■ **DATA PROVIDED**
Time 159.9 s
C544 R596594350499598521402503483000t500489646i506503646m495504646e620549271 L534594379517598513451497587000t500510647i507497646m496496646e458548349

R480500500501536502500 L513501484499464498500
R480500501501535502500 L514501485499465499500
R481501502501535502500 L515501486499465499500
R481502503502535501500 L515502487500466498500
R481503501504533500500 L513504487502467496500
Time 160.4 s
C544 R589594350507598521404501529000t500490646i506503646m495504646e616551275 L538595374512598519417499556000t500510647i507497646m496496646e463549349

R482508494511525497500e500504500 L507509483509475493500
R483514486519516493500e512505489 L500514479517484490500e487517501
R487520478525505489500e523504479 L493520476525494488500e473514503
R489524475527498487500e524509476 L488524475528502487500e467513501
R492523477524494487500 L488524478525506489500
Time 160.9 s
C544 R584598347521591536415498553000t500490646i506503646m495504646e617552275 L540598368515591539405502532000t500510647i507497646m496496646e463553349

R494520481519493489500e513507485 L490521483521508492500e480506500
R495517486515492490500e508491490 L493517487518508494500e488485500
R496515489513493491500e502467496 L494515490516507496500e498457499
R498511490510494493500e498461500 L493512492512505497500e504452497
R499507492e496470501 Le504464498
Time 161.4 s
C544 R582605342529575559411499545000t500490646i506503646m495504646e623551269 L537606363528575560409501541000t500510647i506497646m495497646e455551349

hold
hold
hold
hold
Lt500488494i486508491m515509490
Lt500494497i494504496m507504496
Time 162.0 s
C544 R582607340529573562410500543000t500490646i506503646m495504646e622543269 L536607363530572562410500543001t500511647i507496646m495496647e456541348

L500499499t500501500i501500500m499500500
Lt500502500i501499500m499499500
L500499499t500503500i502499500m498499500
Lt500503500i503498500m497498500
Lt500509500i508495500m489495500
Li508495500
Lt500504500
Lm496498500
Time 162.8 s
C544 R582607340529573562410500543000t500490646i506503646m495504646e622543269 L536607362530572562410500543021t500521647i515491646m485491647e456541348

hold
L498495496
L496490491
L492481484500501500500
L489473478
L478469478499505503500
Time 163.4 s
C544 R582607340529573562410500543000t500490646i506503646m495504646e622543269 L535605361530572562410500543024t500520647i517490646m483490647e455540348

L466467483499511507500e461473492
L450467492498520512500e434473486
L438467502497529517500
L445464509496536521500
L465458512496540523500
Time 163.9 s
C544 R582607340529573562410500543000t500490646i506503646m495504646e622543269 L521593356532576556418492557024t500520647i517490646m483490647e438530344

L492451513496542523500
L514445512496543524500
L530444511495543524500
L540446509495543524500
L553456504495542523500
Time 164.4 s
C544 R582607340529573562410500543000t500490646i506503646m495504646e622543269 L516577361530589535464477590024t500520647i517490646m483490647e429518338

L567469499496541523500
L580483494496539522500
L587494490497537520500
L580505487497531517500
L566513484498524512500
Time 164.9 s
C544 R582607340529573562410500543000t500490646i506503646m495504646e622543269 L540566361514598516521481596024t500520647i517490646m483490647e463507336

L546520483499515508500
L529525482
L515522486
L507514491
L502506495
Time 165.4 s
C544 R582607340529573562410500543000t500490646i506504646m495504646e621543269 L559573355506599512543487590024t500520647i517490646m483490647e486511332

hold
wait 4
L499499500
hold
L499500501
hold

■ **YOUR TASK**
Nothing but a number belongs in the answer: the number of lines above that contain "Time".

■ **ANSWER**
11